Tuesday, August 24, 2010

Idiotic Analysts

With their report on the decline in previously occupied housing sales, WashingtonPost.com

has today established they need to hire competent reporters.

OK … the opening line is cool: “WASHINGTON -- Sales of previously occupied homes plunged last month to the lowest level in 15 years, despite the lowest mortgage rates in decades and bargain prices in many areas.”

But the promotional line contained in the e-mail notification:  “Sales of previously occupied homes unexpectedly plunged 27 percent in July from a month earlier to 3.83 million…”  now this is reveals the stupidity of the writer and editor.

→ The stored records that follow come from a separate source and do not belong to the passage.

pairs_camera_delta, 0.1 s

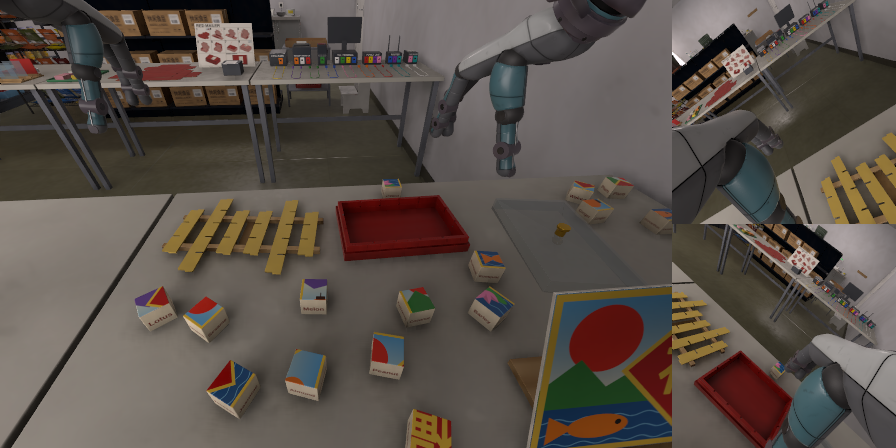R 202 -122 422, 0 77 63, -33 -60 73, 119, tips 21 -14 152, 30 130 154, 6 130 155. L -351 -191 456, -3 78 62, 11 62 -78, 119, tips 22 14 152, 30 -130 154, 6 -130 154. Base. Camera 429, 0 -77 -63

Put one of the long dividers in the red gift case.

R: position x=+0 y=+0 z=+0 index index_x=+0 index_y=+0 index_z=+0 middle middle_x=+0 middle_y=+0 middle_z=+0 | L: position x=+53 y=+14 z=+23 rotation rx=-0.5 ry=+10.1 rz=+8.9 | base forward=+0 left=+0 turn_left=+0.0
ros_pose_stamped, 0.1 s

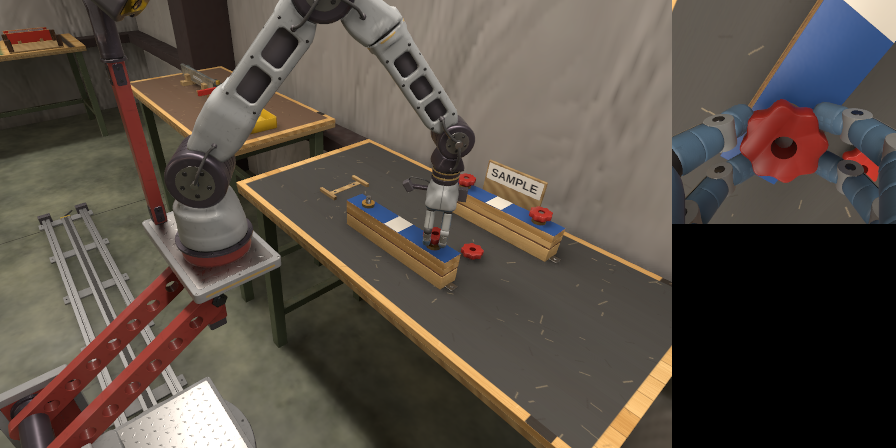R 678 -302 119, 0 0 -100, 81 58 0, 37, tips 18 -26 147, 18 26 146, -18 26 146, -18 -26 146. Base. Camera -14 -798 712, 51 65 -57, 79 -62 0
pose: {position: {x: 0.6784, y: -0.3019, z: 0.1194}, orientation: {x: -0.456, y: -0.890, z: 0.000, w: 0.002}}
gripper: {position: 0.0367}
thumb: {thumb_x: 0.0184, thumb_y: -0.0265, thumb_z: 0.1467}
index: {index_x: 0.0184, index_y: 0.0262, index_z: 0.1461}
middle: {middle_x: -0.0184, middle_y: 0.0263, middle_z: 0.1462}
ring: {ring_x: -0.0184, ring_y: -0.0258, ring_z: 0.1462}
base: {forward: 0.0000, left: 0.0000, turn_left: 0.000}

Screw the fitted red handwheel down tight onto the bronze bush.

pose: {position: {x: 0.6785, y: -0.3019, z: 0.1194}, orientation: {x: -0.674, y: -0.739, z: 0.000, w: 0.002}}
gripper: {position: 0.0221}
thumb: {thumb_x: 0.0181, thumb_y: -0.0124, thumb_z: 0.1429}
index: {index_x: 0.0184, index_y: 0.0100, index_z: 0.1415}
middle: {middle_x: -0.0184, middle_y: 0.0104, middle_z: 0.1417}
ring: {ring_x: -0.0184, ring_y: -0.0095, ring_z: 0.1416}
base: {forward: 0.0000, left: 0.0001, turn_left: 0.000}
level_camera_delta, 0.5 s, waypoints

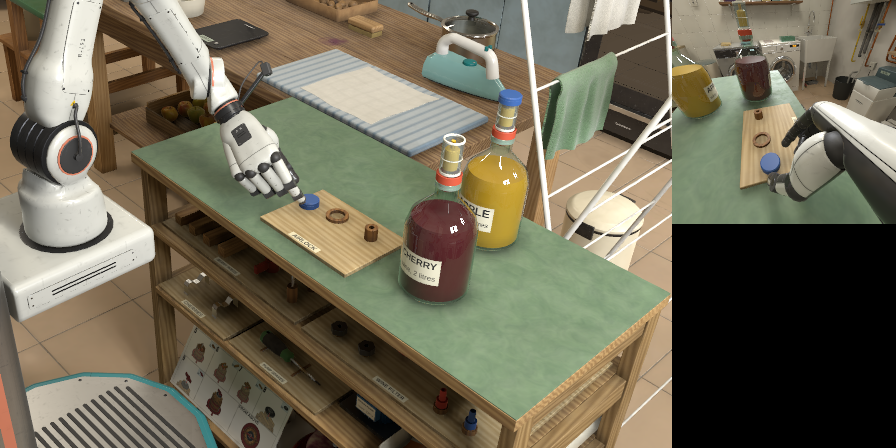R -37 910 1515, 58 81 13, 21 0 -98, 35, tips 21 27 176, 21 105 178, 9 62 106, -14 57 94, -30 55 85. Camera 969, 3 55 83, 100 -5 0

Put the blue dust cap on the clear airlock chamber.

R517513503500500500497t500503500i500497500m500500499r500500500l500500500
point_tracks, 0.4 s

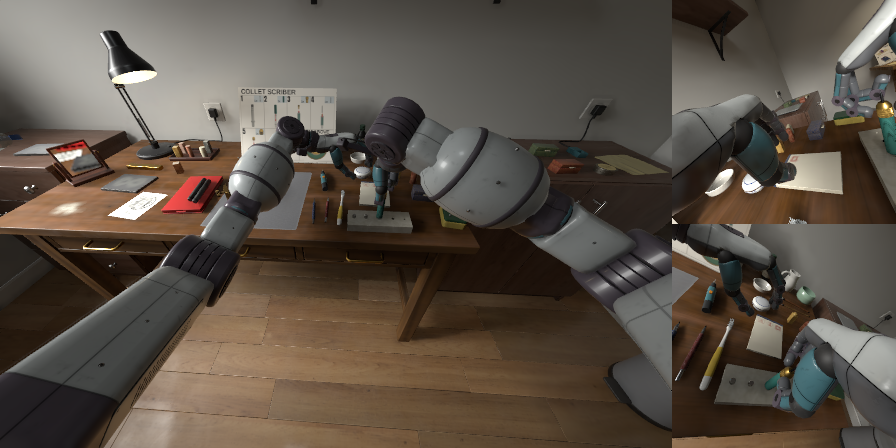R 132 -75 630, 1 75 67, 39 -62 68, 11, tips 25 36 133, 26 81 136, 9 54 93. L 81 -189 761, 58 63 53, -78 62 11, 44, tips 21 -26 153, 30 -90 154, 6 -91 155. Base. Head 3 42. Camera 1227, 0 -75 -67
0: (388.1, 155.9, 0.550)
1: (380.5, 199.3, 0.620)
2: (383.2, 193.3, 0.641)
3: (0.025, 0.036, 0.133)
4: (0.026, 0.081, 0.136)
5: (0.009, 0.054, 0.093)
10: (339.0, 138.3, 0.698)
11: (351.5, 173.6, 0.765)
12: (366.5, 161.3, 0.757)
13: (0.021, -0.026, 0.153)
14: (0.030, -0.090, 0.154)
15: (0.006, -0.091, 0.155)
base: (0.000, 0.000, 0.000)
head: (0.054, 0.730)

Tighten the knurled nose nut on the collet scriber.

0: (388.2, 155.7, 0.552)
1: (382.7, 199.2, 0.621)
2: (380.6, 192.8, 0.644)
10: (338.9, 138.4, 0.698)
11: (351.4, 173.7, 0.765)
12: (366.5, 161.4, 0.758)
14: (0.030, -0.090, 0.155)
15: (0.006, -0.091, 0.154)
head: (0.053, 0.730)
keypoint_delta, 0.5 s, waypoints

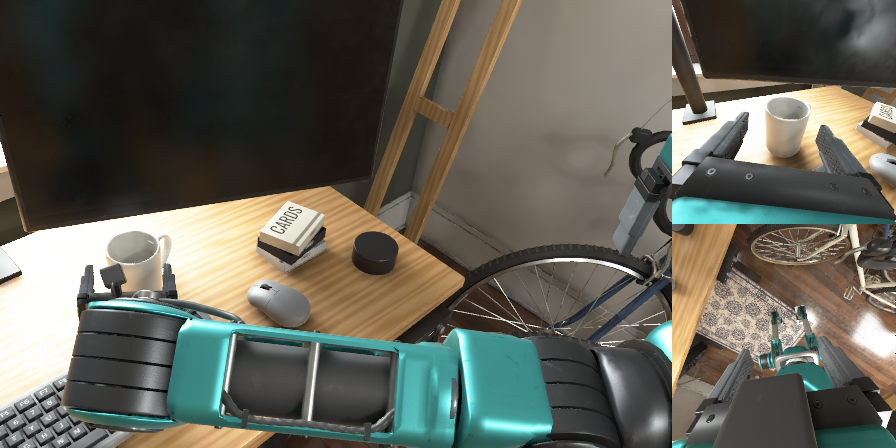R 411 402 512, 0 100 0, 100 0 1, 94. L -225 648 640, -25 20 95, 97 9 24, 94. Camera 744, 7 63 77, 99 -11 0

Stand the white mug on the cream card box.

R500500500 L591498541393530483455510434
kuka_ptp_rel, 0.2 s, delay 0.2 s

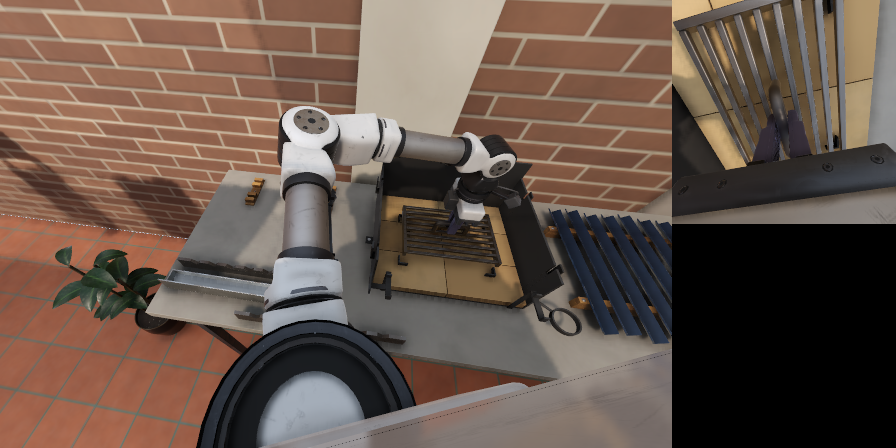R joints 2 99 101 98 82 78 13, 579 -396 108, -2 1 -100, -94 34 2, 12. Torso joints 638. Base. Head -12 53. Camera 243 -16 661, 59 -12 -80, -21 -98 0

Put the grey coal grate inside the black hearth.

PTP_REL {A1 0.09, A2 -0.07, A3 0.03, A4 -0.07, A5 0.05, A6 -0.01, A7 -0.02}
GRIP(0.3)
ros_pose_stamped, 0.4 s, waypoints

You don’t see it?  Read it again … and consider that one word: “unexpectedly”!  Really?  Has there staff no concept of Baby Boom?  Are they completely ignorant of demographics?  The whole article makes good points about intelligent economic decision making – but to read it, you realize that the writer was completely out of that loop.

Quick Lesson:

1. Baby Boomers are turning 65.

2. People retire at 65 (they have option to retire at 62 and the economy is giving perks to early retirees – who get shifted to other areas of corporate & governmental balance sheets and budgets – where the governmental often allows for full retirement after 55).

3. If you retire, you don’t need to live near work – so you sell your existing home (but it isn’t selling in this market).  On the other hand, record low mortgages, tax incentives and poor investment performance,  make it economically wise – given that you will retire in a few months or, at most, within two years -- to buy that retirement home now.

4. Buy now?  Use your reduced nest-egg?  Hum?  On the face, for some (the young reporter under 50, for example), this might not make sense.  But for those who know money, you invest in a house that will grow in value (because it is a retirement location – low energy needs, low maintenance, and low mortgage).  The home you have isn’t going to sell today – but you don’t need the money:  a) you have your nest-egg to cover you; b) you’re working and can cover the debt; c) the economy, & your investments, will improve in a year or so – and your existing home will probably sell by then.  d) even if you need to drop your asking price later, there is no reason to drop it now.  If your investments do well, they will offset a later reduction in asking price.  If they do poorly – well – the nation will be going down the crapper with no possibility of retire and you take what you can get … in any case, you will have the option of staying or moving … and if moving, you had time to get the new place in order without having the work done “over your head” with you living in the dirt and mess.

Right now we are seeing the start of the economic gambles – the ones that will “last a lifetime.”

Housing is NOT a viable economic indicator!

The housing market is distorted by the retirement needs of the Baby Boom generation.  Housing prices will begin to plummet for real within the next ten years – while land prices in various regions will climb.  People are going to be building new homes – not claiming older ones.

You’ll see the first signs when you realize just how many older homes are being knocked down and the lots turned into yards for the neighboring houses.  It will not pay to carry the taxes on the old place – and there will be nobody to buy it.  This will be exacerbated by a strong Republican showing on the issue of immigration – without immigrants seeking a better life, there will be nobody to purchase your old life.

But HEY!  Who gives a shit!  Those of us who are already retired are only interested in whether or not our kids want our place when we die.   And even there –- unless they are having kids of their own –- unless our place is as energy efficient as possible –- unless we are situated in a location where the property taxes are low – the house will be abandoned, because nobody wants to, or needs to, buy or occupy it.

If you want to use abandoned, or soon to be abandoned, house sales as a measure of economic growth … ok … but that is, in reality, traditional Republican economic idiocy.